Rational people understand this and know that if you constantly show somebody only one side of something they will come to belive that. And also police don't have absolute authority, if they did they would never be brought up on charges of any kind.
Originally posted by kro32
For every example of police brutality you show me I will show you one of police courage.
Originally posted by Exuberant1
Originally posted by kro32
For every example of police brutality you show me I will show you one of police courage.
That you match them one for one, show how far the police have fallen.
A 1:1 ratio is not something anyone should be bragging about or citing as an example of 'good' anything.
Originally posted by kro32
That is not the ratio but is an example that police brutality doesn't outweigh their positives. .

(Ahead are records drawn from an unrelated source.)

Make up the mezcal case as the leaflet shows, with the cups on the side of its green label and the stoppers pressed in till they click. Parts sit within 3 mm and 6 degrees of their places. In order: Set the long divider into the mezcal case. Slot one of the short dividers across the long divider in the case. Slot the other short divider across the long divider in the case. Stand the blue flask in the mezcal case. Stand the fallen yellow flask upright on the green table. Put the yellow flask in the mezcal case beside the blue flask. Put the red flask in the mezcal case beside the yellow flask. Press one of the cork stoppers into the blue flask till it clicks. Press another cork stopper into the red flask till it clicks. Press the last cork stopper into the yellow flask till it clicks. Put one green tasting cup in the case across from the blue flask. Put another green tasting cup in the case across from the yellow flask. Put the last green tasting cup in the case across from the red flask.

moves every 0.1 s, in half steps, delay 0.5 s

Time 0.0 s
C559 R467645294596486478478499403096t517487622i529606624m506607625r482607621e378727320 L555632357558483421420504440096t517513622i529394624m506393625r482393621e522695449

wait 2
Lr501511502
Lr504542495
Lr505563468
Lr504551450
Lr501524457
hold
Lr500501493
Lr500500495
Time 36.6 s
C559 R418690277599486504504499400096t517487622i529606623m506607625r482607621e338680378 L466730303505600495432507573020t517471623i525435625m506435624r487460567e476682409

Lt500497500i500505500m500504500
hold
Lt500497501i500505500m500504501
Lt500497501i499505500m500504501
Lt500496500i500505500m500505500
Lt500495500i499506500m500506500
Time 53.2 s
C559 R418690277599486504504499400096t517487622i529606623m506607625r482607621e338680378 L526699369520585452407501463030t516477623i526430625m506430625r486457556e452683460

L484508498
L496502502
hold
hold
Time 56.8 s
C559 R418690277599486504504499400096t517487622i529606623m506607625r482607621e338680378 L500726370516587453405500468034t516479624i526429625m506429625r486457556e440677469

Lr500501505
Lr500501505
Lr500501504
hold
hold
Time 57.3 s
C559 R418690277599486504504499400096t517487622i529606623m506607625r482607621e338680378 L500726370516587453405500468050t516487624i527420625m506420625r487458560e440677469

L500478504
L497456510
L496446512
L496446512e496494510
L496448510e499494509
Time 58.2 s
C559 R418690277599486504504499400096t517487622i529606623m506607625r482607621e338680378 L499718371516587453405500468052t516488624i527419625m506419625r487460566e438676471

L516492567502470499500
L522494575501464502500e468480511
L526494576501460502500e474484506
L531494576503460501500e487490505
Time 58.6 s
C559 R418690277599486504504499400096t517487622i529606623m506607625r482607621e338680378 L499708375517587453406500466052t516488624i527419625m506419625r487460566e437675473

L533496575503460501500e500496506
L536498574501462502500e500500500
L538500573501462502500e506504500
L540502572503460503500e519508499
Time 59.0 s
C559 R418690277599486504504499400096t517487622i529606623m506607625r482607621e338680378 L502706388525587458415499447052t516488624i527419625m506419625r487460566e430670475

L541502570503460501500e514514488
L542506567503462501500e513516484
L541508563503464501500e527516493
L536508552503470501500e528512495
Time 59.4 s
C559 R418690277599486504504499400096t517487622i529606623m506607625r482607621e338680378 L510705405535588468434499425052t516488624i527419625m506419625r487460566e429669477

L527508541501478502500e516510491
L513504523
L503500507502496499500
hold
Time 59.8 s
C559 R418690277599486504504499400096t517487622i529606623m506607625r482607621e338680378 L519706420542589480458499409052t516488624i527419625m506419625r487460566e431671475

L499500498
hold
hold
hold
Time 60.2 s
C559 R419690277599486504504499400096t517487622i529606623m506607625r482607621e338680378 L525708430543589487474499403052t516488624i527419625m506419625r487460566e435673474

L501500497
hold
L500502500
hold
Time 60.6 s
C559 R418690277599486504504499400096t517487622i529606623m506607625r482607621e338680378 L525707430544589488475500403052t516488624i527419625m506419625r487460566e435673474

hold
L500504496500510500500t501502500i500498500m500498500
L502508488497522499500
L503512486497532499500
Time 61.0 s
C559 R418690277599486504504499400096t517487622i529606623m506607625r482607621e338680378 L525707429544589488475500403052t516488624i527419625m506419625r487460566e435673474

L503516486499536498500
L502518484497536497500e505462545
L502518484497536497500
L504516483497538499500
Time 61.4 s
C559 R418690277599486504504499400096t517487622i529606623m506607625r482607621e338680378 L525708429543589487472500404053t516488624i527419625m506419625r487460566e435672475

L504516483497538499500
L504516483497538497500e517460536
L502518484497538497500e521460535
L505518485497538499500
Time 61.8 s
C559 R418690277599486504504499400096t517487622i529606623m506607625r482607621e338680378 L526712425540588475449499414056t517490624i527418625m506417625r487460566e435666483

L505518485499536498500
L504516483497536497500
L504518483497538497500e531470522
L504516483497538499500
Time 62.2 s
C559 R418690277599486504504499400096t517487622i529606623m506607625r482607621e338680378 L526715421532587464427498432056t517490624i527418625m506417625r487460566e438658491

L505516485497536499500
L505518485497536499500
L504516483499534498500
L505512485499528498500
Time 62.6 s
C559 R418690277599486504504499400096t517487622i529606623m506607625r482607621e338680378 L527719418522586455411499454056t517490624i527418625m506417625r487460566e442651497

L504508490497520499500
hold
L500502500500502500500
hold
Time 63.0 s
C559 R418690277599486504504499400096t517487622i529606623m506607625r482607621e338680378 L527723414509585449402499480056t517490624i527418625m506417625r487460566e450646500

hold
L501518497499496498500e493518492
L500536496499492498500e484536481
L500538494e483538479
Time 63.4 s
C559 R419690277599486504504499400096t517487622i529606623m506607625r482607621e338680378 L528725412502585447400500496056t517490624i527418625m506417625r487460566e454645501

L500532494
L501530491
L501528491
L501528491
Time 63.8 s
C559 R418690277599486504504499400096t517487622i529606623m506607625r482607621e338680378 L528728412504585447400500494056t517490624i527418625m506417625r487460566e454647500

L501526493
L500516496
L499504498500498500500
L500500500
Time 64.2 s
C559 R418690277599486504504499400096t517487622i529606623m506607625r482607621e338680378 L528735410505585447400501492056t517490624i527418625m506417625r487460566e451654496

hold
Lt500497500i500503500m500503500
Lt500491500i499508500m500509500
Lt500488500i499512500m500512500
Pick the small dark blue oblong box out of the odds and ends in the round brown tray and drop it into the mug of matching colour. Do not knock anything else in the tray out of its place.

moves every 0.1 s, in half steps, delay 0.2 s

The lawsuit stems from three separate incidents in September and October 1997, when protestors at the headquarters of the Pacific Lumber Co., at the gates to a logging site in Bear Creek and at the Eureka offices of then-U.S. Rep. Frank Riggs had pepper spray rubbed directly into their eyes with cotton swabs by law enforcement officers. The officers were attempting to get the protestors to release themselves from "lock boxes," into which they had secured their arms so as not to be dragged away from the site of the protest. Throughout the trial, law enforcement and defense attorneys maintained that pepper spray was a safer alternative to physically cutting the "lock boxes" apart with power tools.
The incidents became the subject of national attention after several network news outlets broadcast videotapes taken of sheriff's deputies holding back protestors' heads and swabbing their eyes, as the protesters screamed in pain.